Here’s just a few of the performers you’ll find in The Adventures of Hercules:

Sonia Vivani, who plays Glaucia, also played the doomed sculptor in Umberto Lenzi’s infamous Nightmare City.

William Berger, who plays the villainous King Minos, appeared in several classic Spaghetti westerns, including Sabata.  Sadly, his promising career was cut short when he was framed for drug possession and spent several years in an Italian prison.  When he was finally freed, he ended up doing movies like The Adventures of Hercules.

Zeus was played by Claudio Cassinelli, an acclaimed actor who appeared in several giallo films.  He also co-starred in 1978’s infamous Mountain of the Cannibal God.

The evil High Priest was played by Venantino Venantini whose credits include everything from The Agony and the Ecstasy to Lucio Fulci’s City of the Living Dead to Umberto Lenzi’s Cannibal Ferox.
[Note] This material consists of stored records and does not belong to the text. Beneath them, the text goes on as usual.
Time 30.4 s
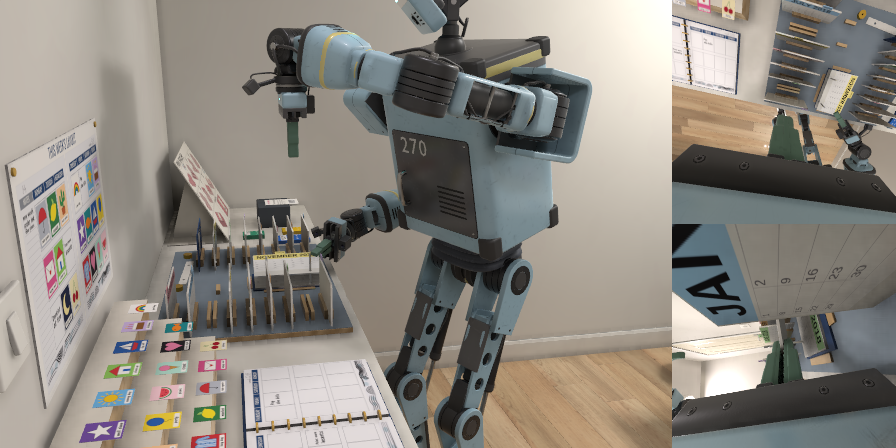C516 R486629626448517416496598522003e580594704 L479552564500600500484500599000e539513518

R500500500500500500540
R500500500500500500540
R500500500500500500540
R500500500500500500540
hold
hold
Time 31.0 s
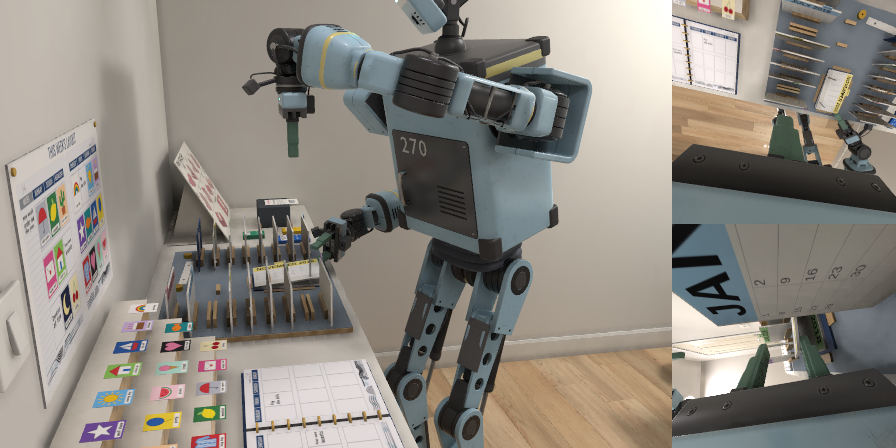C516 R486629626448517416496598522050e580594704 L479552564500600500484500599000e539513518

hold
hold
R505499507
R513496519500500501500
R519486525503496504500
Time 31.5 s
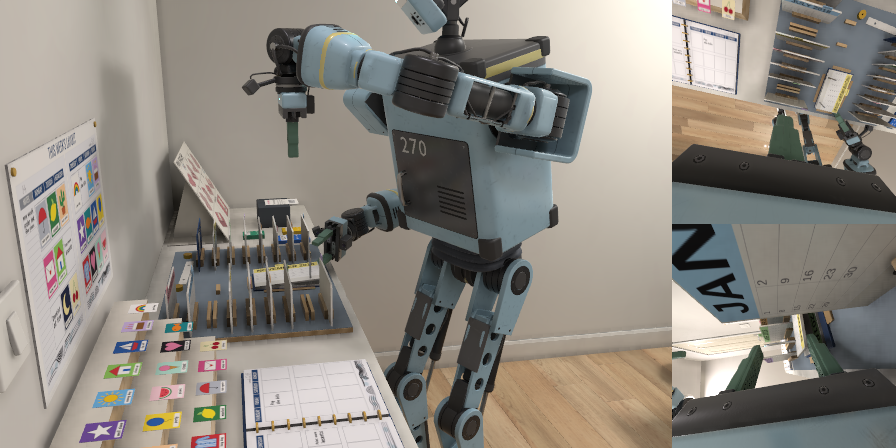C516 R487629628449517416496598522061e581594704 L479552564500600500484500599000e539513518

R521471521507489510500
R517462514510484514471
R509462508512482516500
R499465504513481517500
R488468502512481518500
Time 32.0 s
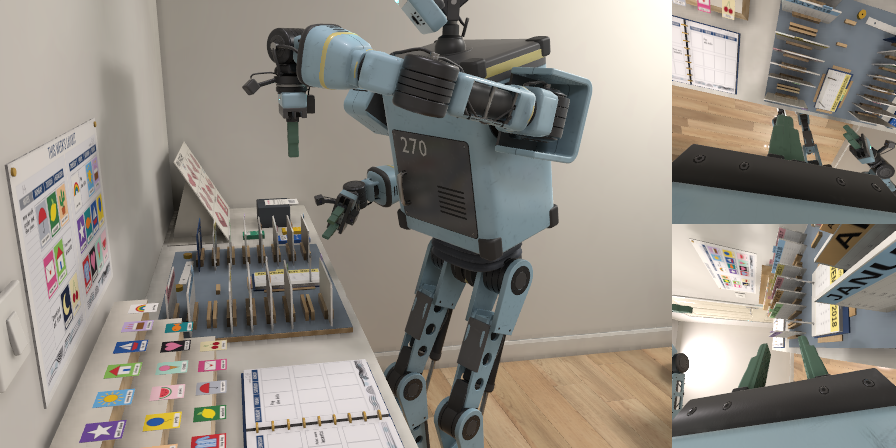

Aphrodite is played by Margit Newton, who somewhat infamously starred in what is generally considered to be the worst zombie film of all time, Hell of the Living Dead.

Serena Grandi played Euryale (a.k.a. Medusa).  Grandi is probably most remembered for his grotesque death scene in  Antropophagus.  She was also the star of one of my personal guilty pleasures, Lamberto Bava’s Delirium.

And finally, the mad scientist Dedalos was played by Eva Robbins, who achieved immortality by playing the Girl on the Beach in Dario Argento’s Tenebrae.

The Adventures of Hercules might not be “technically” a good film but it’s definitely (and rather compulsively) watchable.